Wrapping calls to ChainableStack

maintenance

#1

Hey devs (especially @Bob_Carpenter, @wds15, @syclik),

There’s some discussion in a pull request I wanted to pull out into its own discourse thread. I’ll link this there and that here at the tops of each, for ease of reference.

In @wds15 valiant effort to get C++11 threading support in the Math lib, it was necessary to change every usage of ChainableStack to call a function to get the context. But all of these calls are nested several layers of object access deep, which is a little bit of a code smell, plus a lot of them look the same.

I would propose a small refactor where we replace many of these with calls to some wrapper function. Bob mentioned there exists one like this for C-style heap arrays, but we could also look at using something like this allocator I wrote for another PR (that I haven’t had time to finish yet). This allows us to use std::vectors that are allocated on our autodiff heap, see this (simple, WIP) test.

Maybe this refactor should come first, which would allow for two things - less files changed by the c++11 threading refactor, and a much easier possibility of an ifdef wrapper that will allow us to support older Apple clang compilers. I would also be happy removing that latter thing as a goal, but I think the small refactor here is a good idea either way.

Thoughts?


Potentially dropping support for older versions of Apple's version of Clang
#2

I don’t think we need this refactor for being able to easily support old Apple compilers. There is only a single line of code right now which triggers the hickup. In order to support the old Apples we would have to something like

  static AutodiffStackStorage_t& context() {
#ifdef STAN_THREAD_LOCALS
    static thread_local AutodiffStackStorage_t ad_stack
#else
    static AutodiffStackStorage_t ad_stack
#endif
        = AutodiffStackStorage_t();
    return ad_stack;
  }

The STAN_THREAD_LOCALS can eventually be defined in automation depending on the compiler being used.

While I agree that a refactor would make sense to do, I would prefer to make it as a separate follow-up pull. To me it feels like a hold-up on our way towards a multi-threaded MPI enabled Stan 2.18.

I like the allocator thing you propose. It looks like it makes sense to do just that; although it would take me a moment to be able to roll it out (or are you offering your hand to do it?). The better use of existing facilities is maybe a compromise; though I still think we divert somewhat to some degree from the intent of the pull (I badly want that multi-core, multi-machine Stan like we all do…soon).


#3

Ah, fair enough. I didn’t mean to hold it up, I just thought you were saying we’d need ifdefs everywhere you had added the .context() calls.

Isn’t this independent of MPI? Won’t MPI give multithreaded, multimachine parallelism already?


#4

If we want this refactor now and put in the joint resources then this will also be done quickly. We can certainly do it if we think its worth it.

And yes, there is a single point of code which controls the thread_local thing. So supporting old Apple compilers does not need to drive this refactor is what I am saying.

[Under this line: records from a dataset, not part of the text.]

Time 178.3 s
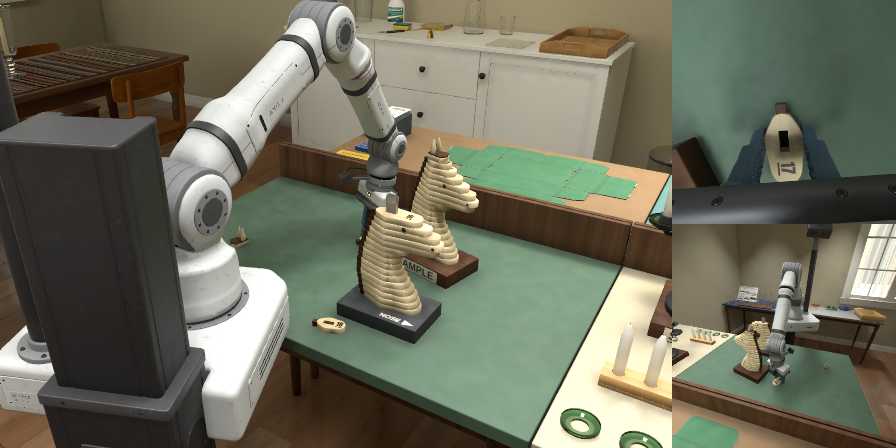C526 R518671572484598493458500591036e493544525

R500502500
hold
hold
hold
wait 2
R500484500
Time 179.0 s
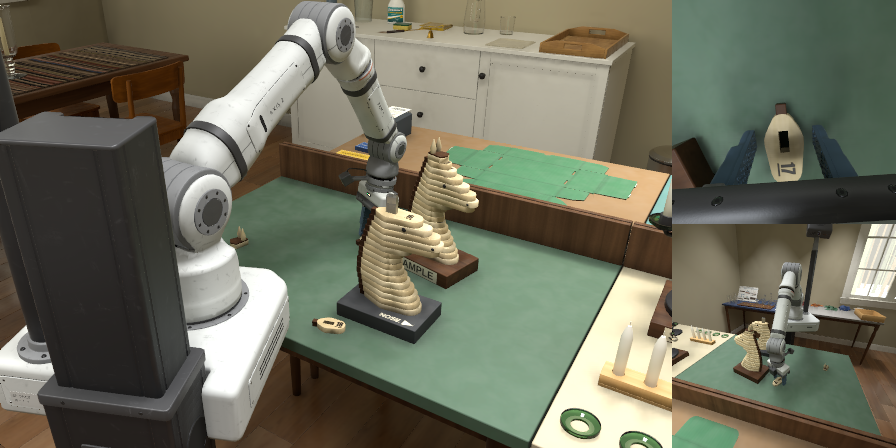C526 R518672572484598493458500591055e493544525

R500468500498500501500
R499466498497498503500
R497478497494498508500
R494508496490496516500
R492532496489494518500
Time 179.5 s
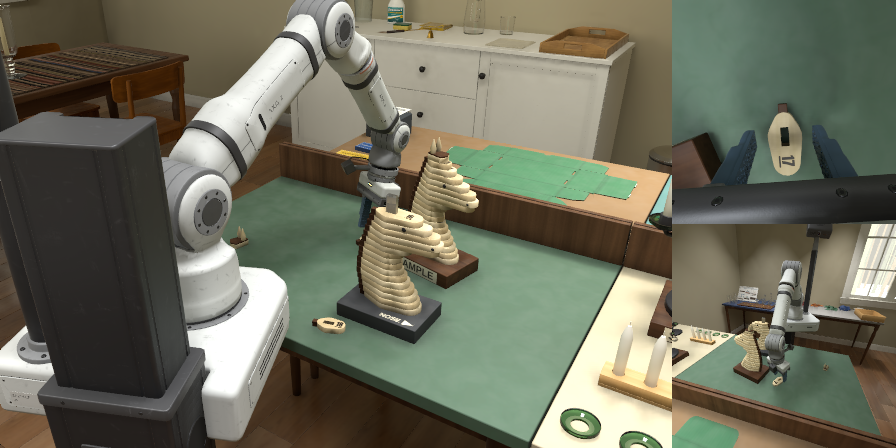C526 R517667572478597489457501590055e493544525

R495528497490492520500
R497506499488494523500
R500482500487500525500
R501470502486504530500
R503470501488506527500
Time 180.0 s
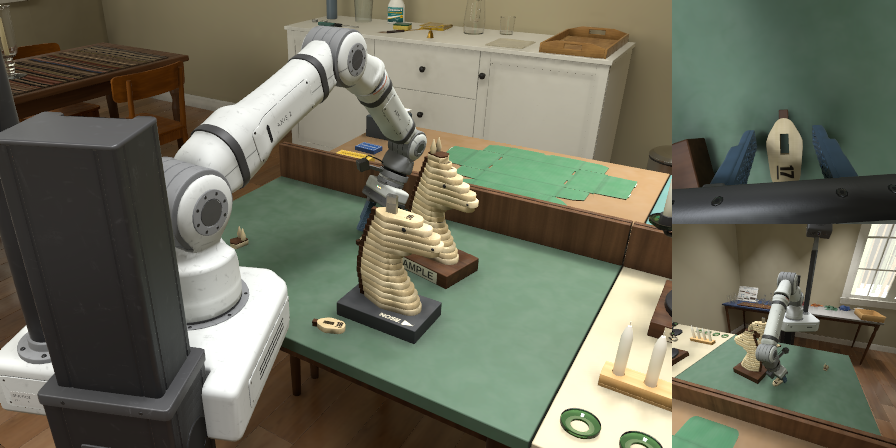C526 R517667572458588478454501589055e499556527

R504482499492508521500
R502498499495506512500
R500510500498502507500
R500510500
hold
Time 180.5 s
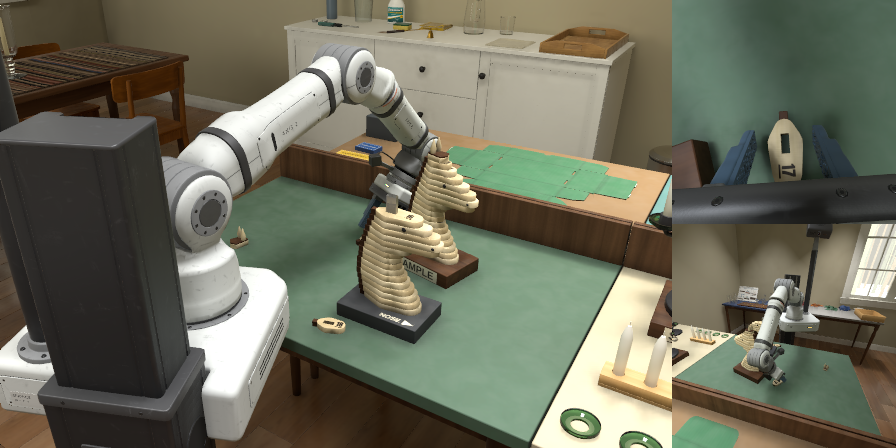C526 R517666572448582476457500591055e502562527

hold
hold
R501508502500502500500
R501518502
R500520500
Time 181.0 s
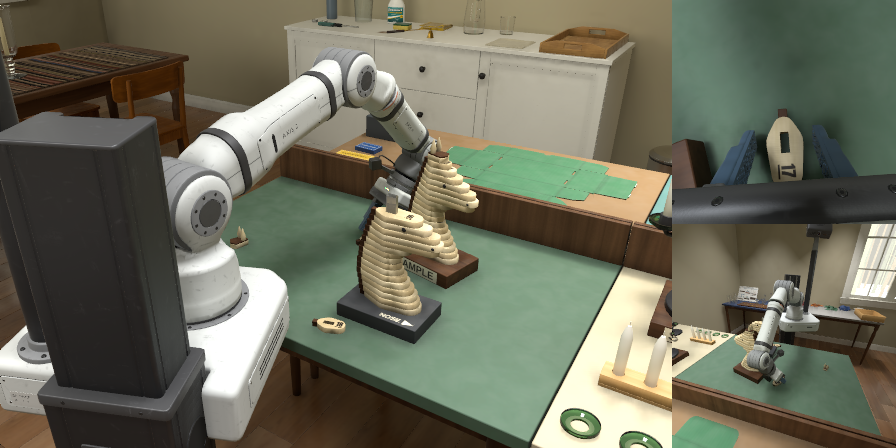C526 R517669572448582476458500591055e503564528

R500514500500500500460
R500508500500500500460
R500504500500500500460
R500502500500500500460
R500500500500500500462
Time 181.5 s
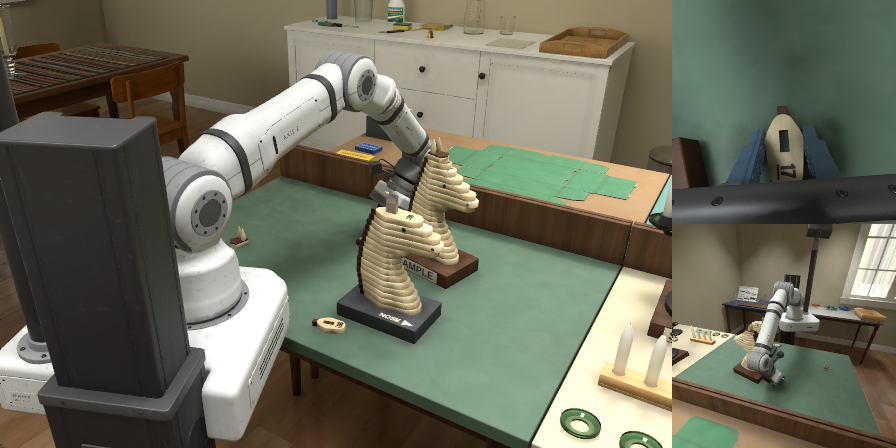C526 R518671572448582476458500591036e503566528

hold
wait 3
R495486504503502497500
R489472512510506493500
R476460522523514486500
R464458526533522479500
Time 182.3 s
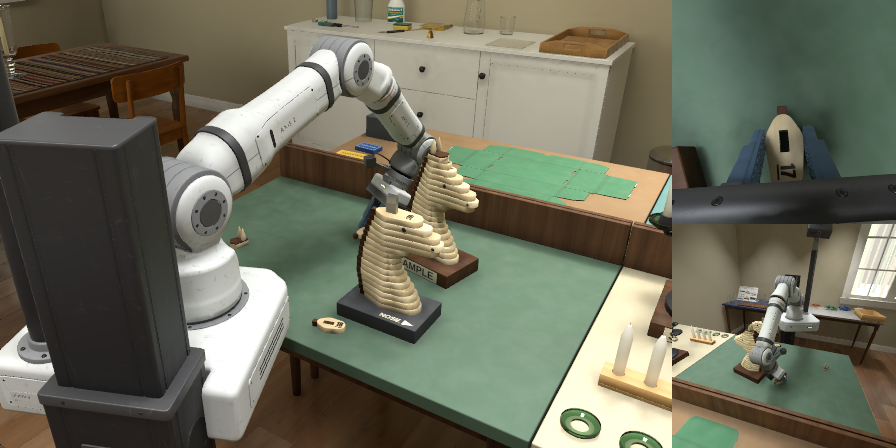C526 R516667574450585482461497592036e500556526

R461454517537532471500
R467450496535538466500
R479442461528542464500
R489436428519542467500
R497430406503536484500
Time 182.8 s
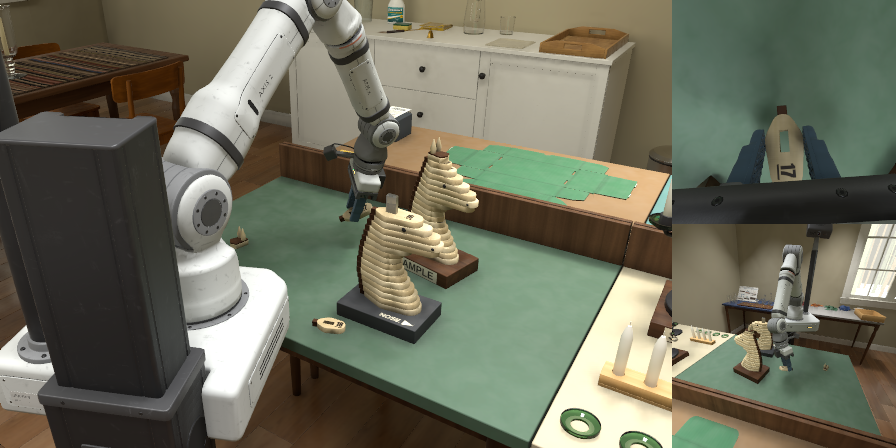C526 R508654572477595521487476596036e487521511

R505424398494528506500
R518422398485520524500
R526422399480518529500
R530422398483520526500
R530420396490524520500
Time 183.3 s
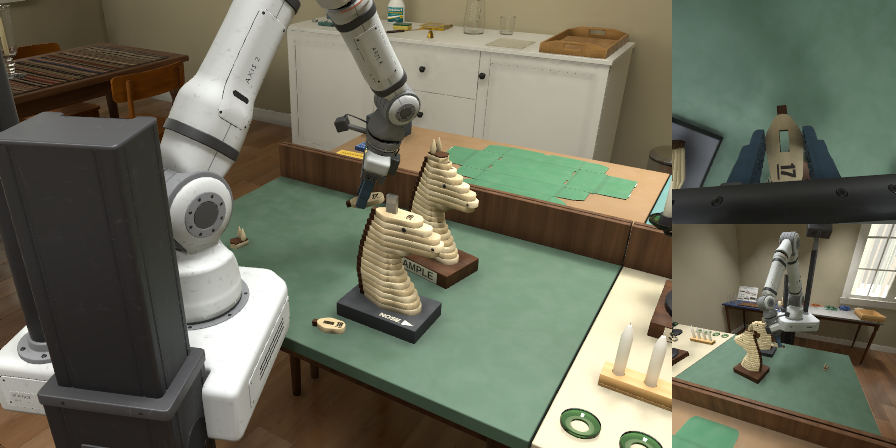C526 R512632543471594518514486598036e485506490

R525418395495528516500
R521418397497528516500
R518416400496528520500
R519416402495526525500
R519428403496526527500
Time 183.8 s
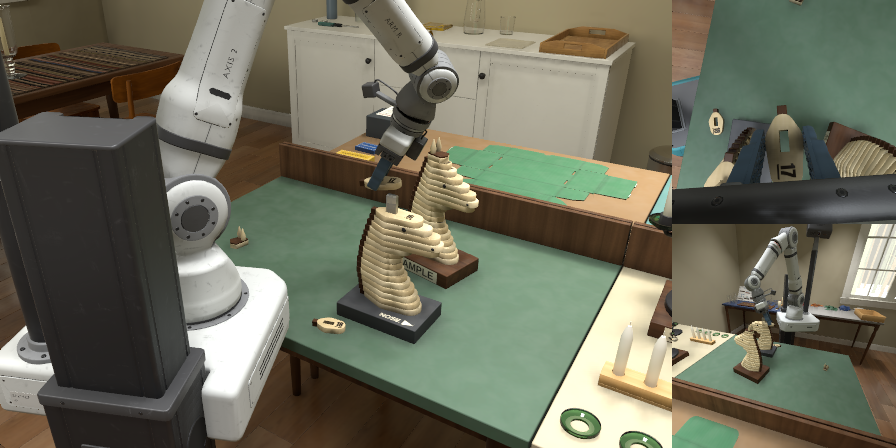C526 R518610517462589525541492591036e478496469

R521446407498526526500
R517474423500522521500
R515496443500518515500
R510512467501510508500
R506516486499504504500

MPI will give us the ability to use different processes - and it does not matter if this is on a given machine or/and across machines. However, MPI has additional communication & copying cost which we do not have for a threading thing. So the most efficient approach will be to link different machines with MPI but on a given machine we do threads. This will give the best possible performance.


#5

Cool. So yeah, I’m with you that that PR can proceed without this refactor. We can still use this thread to talk about the refactor.